The benefit of adjuvant treatment in gastric adenocarcinoma was demonstrated by randomized, controlled trials of patients with locally advanced tumors. Thus, its role for stage IIB-IIIC disease is widely accepted. We aimed to identify patients with stage IA-IIA gastric adenocarcinoma who have a poor prognosis and thus may benefit from adjuvant treatment.

METHODS

Patients with gastric adenocarcinoma who underwent surgical resection with pathological evaluation of ≥15 lymph nodes and had available disease-specific survival (DSS) data were identified from the Surveillance Epidemiology and End Results Registry. Survival differences were evaluated with the log-rank test and Cox multivariate analysis.

RESULTS

Stage and TN grouping strongly predicted DSS (P < 0.001, P < 0.001). Stage IA tumors had an excellent outcome: 91 ± 1.2 % 5-year DSS. The TN groupings of stages IB and IIA had the next best outcomes with 5-year DSS from 66 ± 4.6 % to 81 ± 2.3 %. Older age (P < 0.001), higher grade (P = 0.004), larger tumor size (P < 0.001), and proximal tumor location (P < 0.001) were independent predictors of worse DSS in stage IB-IIA tumors.

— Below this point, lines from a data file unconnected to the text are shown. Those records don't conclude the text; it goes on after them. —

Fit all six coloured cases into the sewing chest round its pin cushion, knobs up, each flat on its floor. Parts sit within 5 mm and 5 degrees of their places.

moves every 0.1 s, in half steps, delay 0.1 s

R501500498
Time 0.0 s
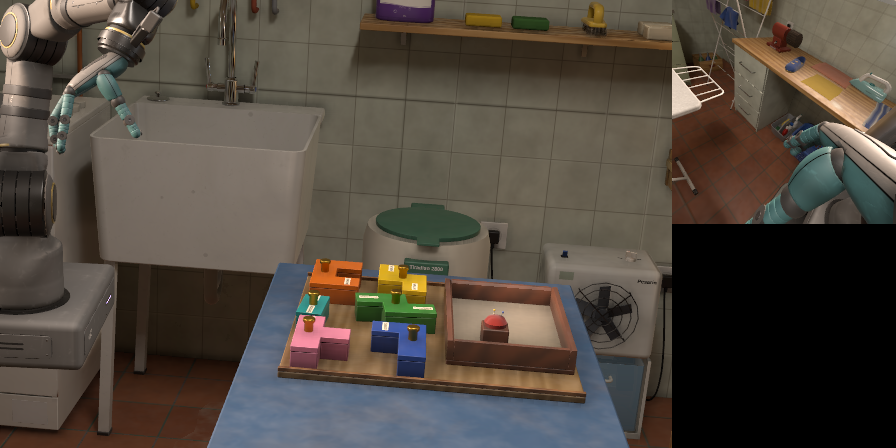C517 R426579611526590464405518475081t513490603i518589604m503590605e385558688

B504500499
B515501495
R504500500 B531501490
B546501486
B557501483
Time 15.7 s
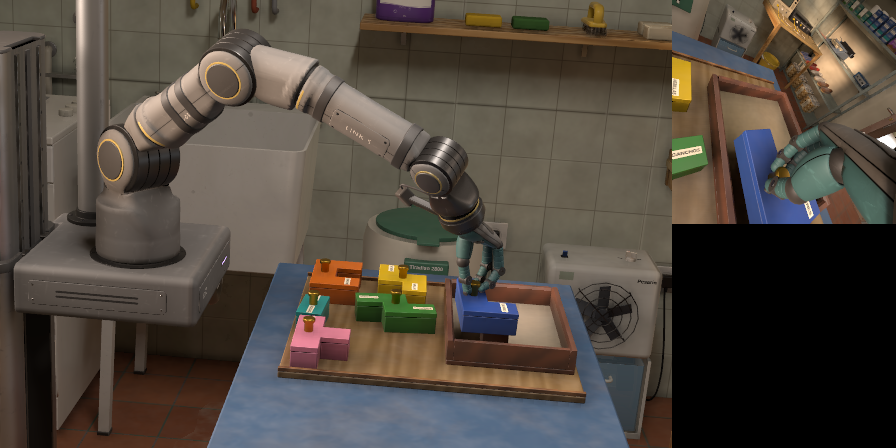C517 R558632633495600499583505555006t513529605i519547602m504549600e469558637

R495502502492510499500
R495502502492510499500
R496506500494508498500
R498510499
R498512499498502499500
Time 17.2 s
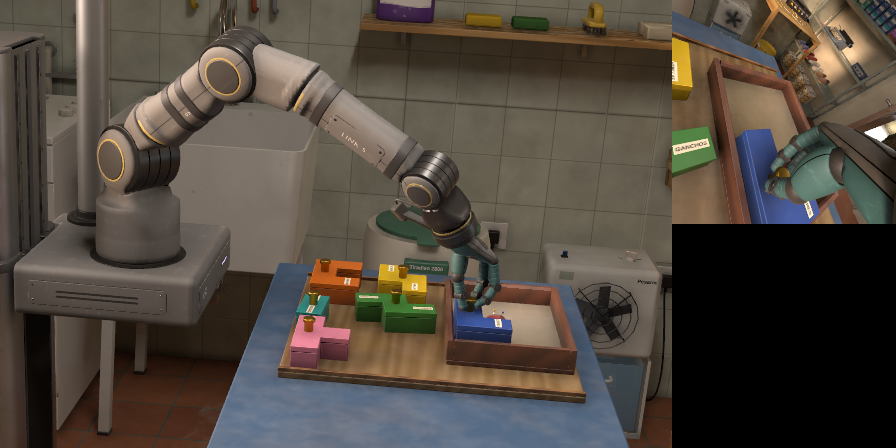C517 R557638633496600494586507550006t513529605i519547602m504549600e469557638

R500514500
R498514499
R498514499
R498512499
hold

We devised a risk stratification scheme for stage IB-IIA tumors where 1 point was assigned for age >60 years, tumor size >5 cm, proximal tumor location, and grade other than well-differentiated. Five-year DSS was 100 % for patients with 0 points; 86 ± 4.3 %, 1 point; 76 ± 3 %, 2 points; 72 ± 2.8 %, 3 points; and 48 ± 4.9 %, 4 points (P < 0.001).

CONCLUSIONS

Patients with stage IB-IIA gastric adenocarcinoma and ≥2 adverse features (age >60 years, tumor size >5 cm, proximal location, and high-grade) have 5-year DSS ≤76 %. Adjuvant therapy may be warranted for these patients.

摘要

背景

辅助治疗在局部进展期胃癌患者的随机对照试验中显示出获益,因此广泛接受其用于 IIB-IIIC 期疾病。我们旨在确定具有不良预后的 IA-IIA 期胃腺癌患者,这些患者可能从辅助治疗中获益。

方法

从监测、流行病学和最终结果(SEER)登记处确定接受手术切除且有≥15 个淋巴结病理评估和可获得疾病特异性生存(DSS)数据的胃腺癌患者。通过对数秩检验和 Cox 多因素分析评估生存差异。

结果

分期和 TN 分组强烈预测 DSS(P<0.001,P<0.001)。IA 期肿瘤具有极好的结局:91±1.2%的 5 年 DSS。IB 和 IIA 期的 TN 分组的结局次之,5 年 DSS 为 66±4.6%至 81±2.3%。年龄较大(P<0.001)、分级较高(P=0.004)、肿瘤较大(P<0.001)和肿瘤位置较近(P<0.001)是 IB-IIA 期肿瘤 DSS 较差的独立预测因素。我们为 IB-IIA 期肿瘤制定了一种风险分层方案,其中 1 分分配给年龄>60 岁、肿瘤大小>5cm、肿瘤位置较近和分化程度以外的分级。0 分患者的 5 年 DSS 为 100%;1 分患者为 86±4.3%;2 分患者为 76±3%;3 分患者为 72±2.8%;4 分患者为 48±4.9%(P<0.001)。

结论

具有≥2 个不良特征(年龄>60 岁、肿瘤大小>5cm、位置较近和高级别)的 IB-IIA 期胃腺癌患者 5 年 DSS≤76%。这些患者可能需要辅助治疗。